Titre de VW chute de 35 % en deux jours

La compagnie a également prévenu qu'elle allait revoir ses prévisions pour l'année 2015 après la création d'une provision de 6,5 milliards d'euros (9,65 milliards de dollarscanadiens) pour couvrir le coût du scandale. La somme servira à « couvrir les mesures nécessaires et d'autres efforts visant à regagner la confiance de nos clients ». Ce montant sera réévalué en fonction de l'évolution des enquêtes en cours.

Volkswagen encourt des amendes d'un montant maximal de 18 milliards de dollars (23,8 milliards de dollars canadiens) dans le seul volet américain de ce scandale. Un recours collectif a aussi été déposé aux États-Unis, et une enquête pénale est aussi en cours, selon des médias américains.

À la Bourse de Francfort, le titre de Volkswagen a perdu 19,82 % de sa valeur mardi. Depuis lundi, l'action du constructeur a perdu de 35 % de sa valeur, ce qui a fait fondre sa capitalisation boursière de 25 milliards d'euros.

Les enquêtes se multiplient

Le scandale dans lequel s'enfonce Volkswagen après l'aveu du truquage de ses voitures aux États-Unis prend de plus en plus une ampleur internationale. La Corée du Sud, la Suisse et la France ont ouvert des enquêtes.

« J'ai saisi l'Agence fédérale américaine de protection de l'environnement pour obtenir tous les éléments d'information pertinents, permettant d'apprécier la nature de la fraude et les moyens mis en oeuvre pour la détecter », a déclaré la ministre française de l'Écologie, du Développement durable et de l'Énergie, Ségolène Royal.

L'Allemagne avait aussi annoncé lundi qu'elle enquêtait pour déterminer si les Volkswagen vendues sur son territoire étaient concernées. Les constructeurs Daimler et BMW, qui pourraient aussi être visés, ont assuré que les accusations contre Volkswagen ne les concernaient pas.

Le ministre allemand de l'Économie, Sigmar Gabriel, avait pour sa part admis lundi qu'il craint que le scandale n'entache « la réputation excellente et justifiée de l'industrie automobile allemande ».

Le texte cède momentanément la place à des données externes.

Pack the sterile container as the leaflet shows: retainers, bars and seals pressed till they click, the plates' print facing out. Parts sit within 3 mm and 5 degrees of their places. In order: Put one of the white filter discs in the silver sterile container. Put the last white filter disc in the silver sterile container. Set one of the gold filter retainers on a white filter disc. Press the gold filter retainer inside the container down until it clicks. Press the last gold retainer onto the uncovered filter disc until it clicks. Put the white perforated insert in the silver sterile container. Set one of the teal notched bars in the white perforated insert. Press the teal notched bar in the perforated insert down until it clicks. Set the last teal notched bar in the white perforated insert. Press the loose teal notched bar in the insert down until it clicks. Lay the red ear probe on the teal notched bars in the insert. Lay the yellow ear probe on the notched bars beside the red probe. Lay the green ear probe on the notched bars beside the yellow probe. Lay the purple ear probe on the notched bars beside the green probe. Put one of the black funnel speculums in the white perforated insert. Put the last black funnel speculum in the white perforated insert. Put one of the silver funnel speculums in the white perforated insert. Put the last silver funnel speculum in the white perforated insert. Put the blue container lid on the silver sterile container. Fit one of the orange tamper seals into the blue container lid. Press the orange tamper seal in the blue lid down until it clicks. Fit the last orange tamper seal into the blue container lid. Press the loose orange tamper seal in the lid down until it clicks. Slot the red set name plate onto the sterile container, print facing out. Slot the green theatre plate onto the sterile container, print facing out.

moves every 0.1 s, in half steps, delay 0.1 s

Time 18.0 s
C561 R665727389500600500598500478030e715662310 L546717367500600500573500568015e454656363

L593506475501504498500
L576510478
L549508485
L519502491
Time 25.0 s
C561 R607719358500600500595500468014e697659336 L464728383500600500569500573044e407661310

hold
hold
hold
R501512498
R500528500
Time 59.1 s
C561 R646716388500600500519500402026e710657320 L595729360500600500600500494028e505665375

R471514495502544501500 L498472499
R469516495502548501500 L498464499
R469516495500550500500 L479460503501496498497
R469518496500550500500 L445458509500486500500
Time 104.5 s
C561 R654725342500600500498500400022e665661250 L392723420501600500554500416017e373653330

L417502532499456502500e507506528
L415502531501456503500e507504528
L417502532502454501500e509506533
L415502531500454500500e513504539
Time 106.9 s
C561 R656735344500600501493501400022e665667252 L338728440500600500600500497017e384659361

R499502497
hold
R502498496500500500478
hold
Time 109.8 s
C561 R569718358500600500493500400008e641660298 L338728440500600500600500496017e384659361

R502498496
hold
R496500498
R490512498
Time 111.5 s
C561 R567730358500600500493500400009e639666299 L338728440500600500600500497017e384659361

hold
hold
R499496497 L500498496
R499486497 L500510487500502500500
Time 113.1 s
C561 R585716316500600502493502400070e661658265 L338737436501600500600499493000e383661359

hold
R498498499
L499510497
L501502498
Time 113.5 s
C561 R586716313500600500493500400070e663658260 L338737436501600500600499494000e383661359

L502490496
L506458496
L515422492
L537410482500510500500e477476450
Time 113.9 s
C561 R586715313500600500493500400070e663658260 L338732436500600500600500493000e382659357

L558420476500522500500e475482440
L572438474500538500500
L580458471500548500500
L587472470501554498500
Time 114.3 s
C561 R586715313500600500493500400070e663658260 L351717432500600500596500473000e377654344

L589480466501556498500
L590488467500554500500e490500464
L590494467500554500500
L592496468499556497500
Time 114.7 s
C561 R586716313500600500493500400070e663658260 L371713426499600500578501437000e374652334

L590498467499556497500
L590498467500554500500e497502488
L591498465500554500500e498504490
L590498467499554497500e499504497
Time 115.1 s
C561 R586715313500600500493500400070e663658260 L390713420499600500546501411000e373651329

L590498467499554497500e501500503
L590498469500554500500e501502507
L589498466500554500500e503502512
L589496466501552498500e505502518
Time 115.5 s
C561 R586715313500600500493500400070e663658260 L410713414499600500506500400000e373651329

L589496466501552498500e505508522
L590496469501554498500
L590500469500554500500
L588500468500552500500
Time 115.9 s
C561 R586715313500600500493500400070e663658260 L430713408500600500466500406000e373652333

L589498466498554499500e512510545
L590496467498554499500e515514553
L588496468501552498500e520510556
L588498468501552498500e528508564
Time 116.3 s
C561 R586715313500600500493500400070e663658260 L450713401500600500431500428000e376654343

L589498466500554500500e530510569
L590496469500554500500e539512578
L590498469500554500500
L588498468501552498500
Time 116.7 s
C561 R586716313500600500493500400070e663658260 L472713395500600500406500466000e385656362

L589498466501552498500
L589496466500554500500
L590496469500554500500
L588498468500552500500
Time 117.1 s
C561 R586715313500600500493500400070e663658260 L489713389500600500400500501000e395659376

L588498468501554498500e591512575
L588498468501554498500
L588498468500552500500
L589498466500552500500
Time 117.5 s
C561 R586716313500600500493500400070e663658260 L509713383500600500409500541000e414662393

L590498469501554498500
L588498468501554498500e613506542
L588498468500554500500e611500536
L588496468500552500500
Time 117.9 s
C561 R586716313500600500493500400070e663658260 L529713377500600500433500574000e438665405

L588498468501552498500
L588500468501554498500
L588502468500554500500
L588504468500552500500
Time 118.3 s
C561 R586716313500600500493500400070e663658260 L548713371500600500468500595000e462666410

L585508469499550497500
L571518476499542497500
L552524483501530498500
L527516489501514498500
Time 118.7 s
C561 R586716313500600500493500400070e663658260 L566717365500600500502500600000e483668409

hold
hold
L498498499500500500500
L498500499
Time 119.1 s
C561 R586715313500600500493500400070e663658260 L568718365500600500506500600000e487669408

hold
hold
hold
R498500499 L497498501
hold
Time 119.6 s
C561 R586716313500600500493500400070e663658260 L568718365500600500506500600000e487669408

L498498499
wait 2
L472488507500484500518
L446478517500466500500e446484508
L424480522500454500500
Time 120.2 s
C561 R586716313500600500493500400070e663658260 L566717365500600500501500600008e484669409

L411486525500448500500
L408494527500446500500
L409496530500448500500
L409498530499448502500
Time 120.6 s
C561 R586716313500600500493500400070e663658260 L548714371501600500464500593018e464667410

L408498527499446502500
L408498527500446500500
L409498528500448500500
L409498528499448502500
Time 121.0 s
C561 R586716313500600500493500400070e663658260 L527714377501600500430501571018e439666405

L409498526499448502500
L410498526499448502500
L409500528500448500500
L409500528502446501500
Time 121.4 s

La Commission de Bruxelles estime pour sa part qu'il est trop tôt pour affirmer que des voitures du groupe allemand vendues dans l'Union sont concernées par le scandale. Le ministre français des Finances, Michel Sapin, préconise cependant une enquête européenne dans cette affaire.

« Il faut le faire au niveau européen. Nous sommes sur un marché européen avec des règles européennes, c'est celles-ci qui doivent être respectées, c'est celles-ci qui ont été violées aux États-Unis », a-t-il dit sur Europe 1. Selon M. Sapin, les contrôles devaient être étendus à l'ensemble des constructeurs, y compris les constructeurs français.

Lundi soir à New York, lors d'un événement de promotion de la nouvelle Volkswagen Passat, le directeur général des activités américaines du groupe, Michael Horn, a reconnu que l'entreprise avait « complètement foiré » et promis qu'elle réparerait les torts subis.